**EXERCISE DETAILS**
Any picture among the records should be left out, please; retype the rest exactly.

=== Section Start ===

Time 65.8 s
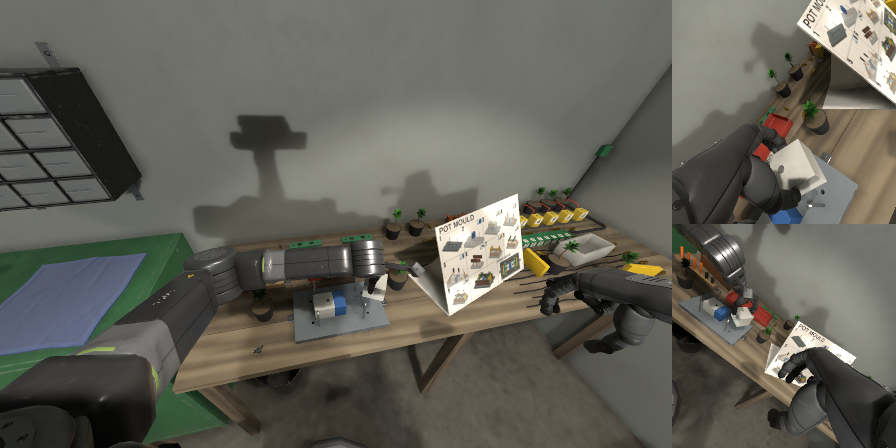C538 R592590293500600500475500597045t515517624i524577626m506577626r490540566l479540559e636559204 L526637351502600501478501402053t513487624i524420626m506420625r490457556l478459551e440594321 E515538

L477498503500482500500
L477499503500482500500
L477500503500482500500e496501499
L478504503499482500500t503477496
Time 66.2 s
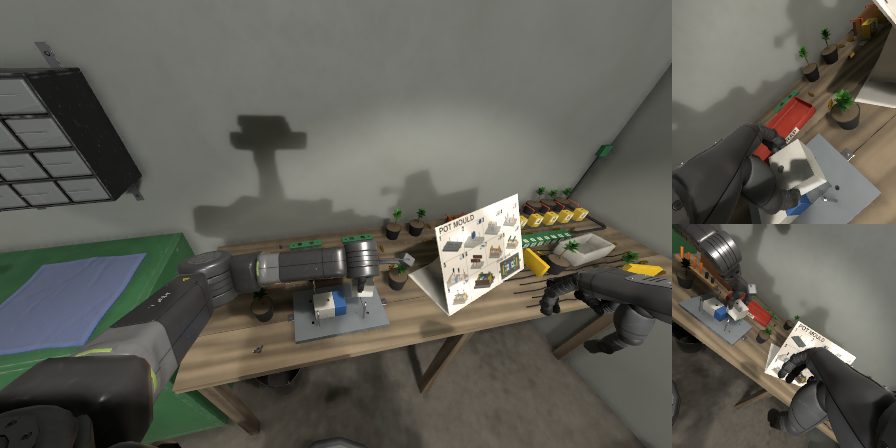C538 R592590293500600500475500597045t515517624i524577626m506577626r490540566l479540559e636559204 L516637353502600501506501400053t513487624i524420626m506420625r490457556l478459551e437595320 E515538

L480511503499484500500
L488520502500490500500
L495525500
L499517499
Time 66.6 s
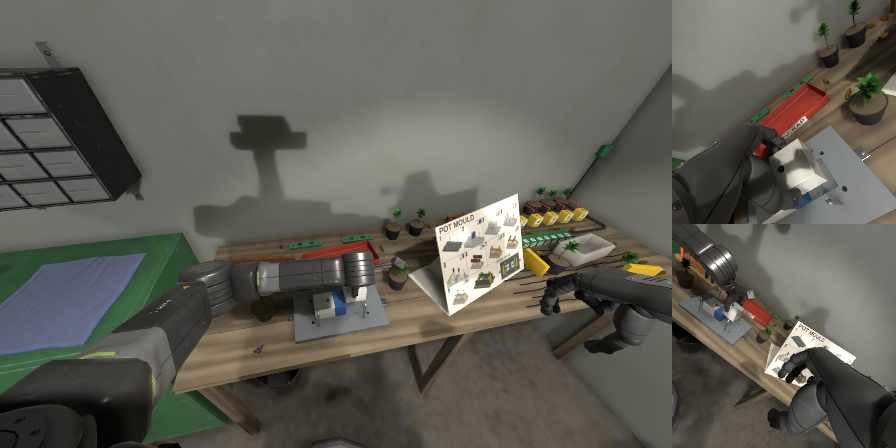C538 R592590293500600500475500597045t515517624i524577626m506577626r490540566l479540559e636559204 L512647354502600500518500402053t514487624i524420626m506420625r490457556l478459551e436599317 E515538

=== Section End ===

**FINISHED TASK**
Time 65.8 s
C538 R592590293500600500475500597045t515517624i524577626m506577626r490540566l479540559e636559204 L526637351502600501478501402053t513487624i524420626m506420625r490457556l478459551e440594321 E515538

L477498503500482500500
L477499503500482500500
L477500503500482500500e496501499
L478504503499482500500t503477496
Time 66.2 s
C538 R592590293500600500475500597045t515517624i524577626m506577626r490540566l479540559e636559204 L516637353502600501506501400053t513487624i524420626m506420625r490457556l478459551e437595320 E515538

L480511503499484500500
L488520502500490500500
L495525500
L499517499
Time 66.6 s
C538 R592590293500600500475500597045t515517624i524577626m506577626r490540566l479540559e636559204 L512647354502600500518500402053t514487624i524420626m506420625r490457556l478459551e436599317 E515538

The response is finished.